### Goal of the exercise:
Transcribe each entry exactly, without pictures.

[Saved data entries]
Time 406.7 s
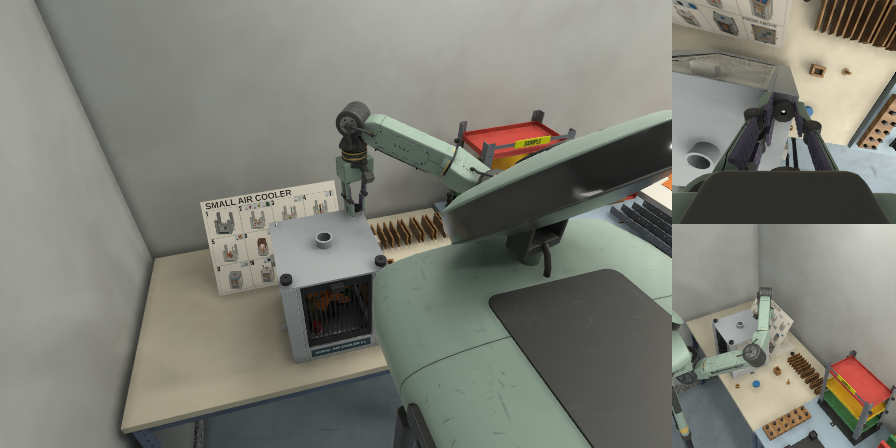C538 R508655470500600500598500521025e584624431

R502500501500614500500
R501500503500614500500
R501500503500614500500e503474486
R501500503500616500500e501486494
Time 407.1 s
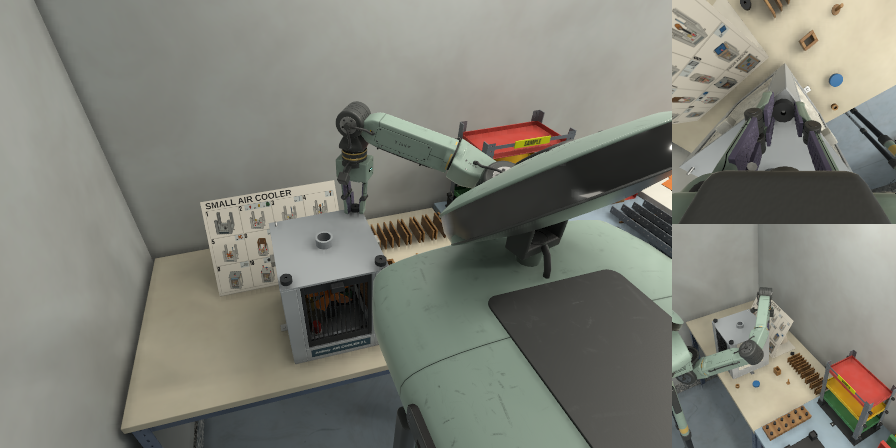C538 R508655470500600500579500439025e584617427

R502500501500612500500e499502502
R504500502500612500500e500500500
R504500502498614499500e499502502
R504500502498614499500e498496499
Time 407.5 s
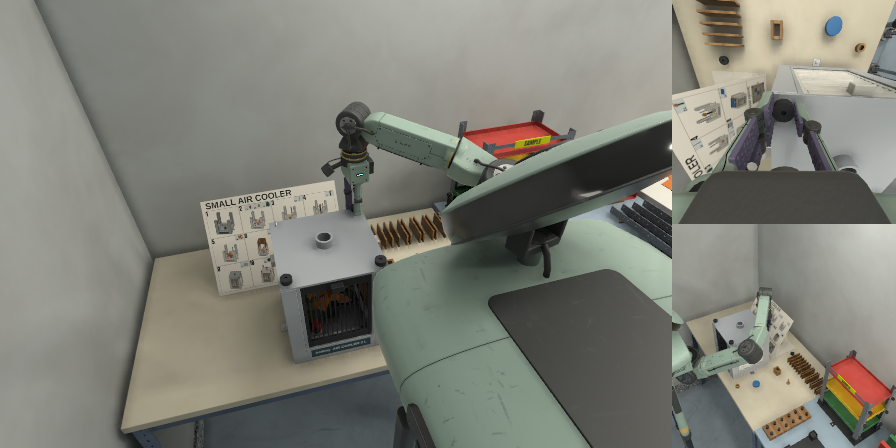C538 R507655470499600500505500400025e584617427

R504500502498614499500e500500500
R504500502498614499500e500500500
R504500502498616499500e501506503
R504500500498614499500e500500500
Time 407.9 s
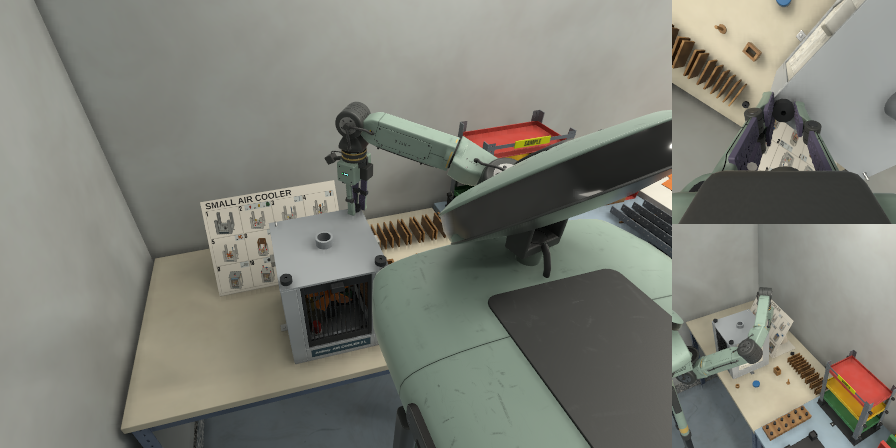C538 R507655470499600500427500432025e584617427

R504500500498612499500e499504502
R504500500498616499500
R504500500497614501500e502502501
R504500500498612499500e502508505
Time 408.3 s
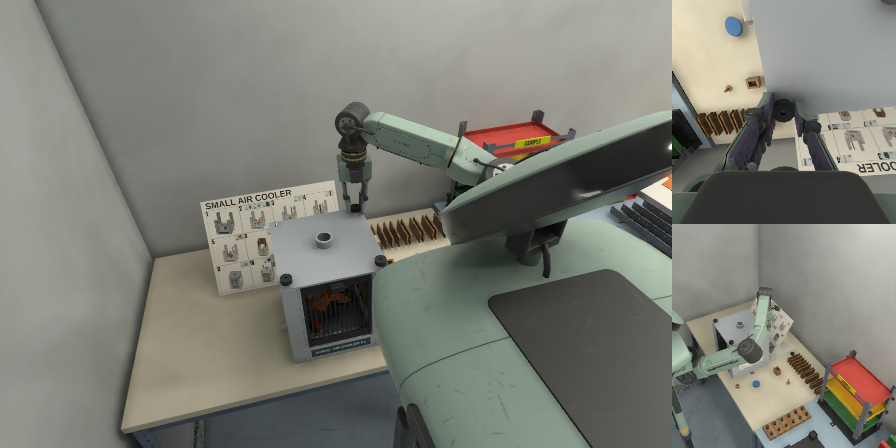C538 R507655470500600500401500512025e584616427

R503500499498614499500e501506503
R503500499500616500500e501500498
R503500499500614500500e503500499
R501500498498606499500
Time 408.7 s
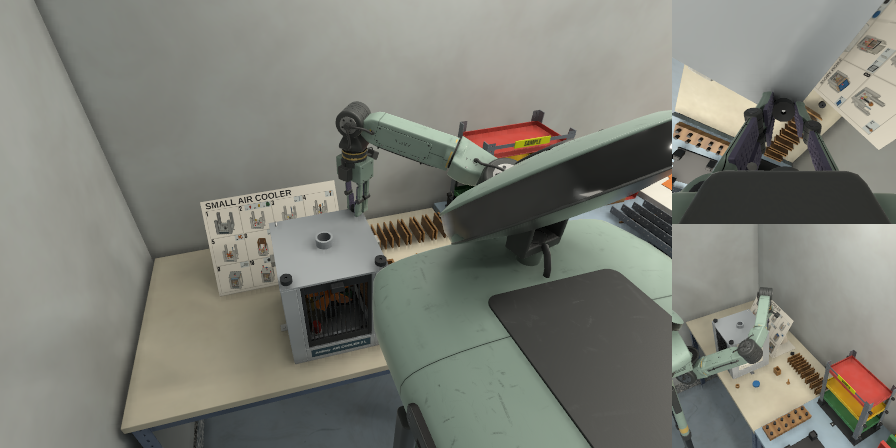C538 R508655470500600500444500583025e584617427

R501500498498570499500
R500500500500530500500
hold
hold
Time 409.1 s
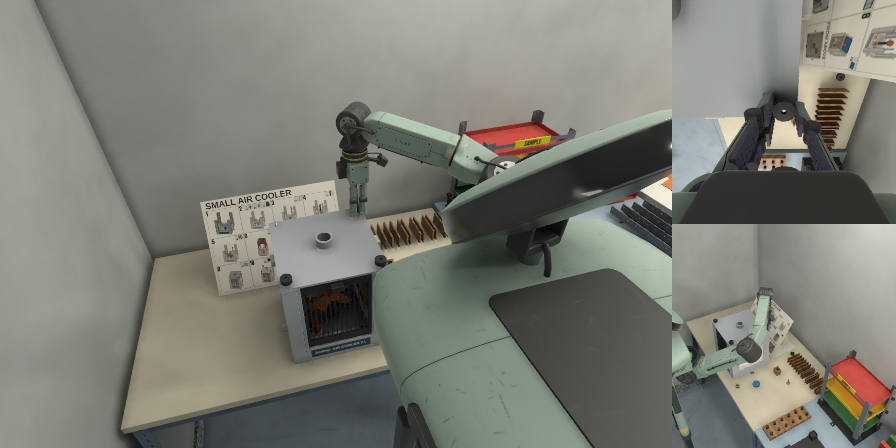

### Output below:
Time 406.7 s
C538 R508655470500600500598500521025e584624431

R502500501500614500500
R501500503500614500500
R501500503500614500500e503474486
R501500503500616500500e501486494
Time 407.1 s
C538 R508655470500600500579500439025e584617427

R502500501500612500500e499502502
R504500502500612500500e500500500
R504500502498614499500e499502502
R504500502498614499500e498496499
Time 407.5 s
C538 R507655470499600500505500400025e584617427

R504500502498614499500e500500500
R504500502498614499500e500500500
R504500502498616499500e501506503
R504500500498614499500e500500500
Time 407.9 s
C538 R507655470499600500427500432025e584617427

R504500500498612499500e499504502
R504500500498616499500
R504500500497614501500e502502501
R504500500498612499500e502508505
Time 408.3 s
C538 R507655470500600500401500512025e584616427

R503500499498614499500e501506503
R503500499500616500500e501500498
R503500499500614500500e503500499
R501500498498606499500
Time 408.7 s
C538 R508655470500600500444500583025e584617427

R501500498498570499500
R500500500500530500500
hold
hold
Time 409.1 s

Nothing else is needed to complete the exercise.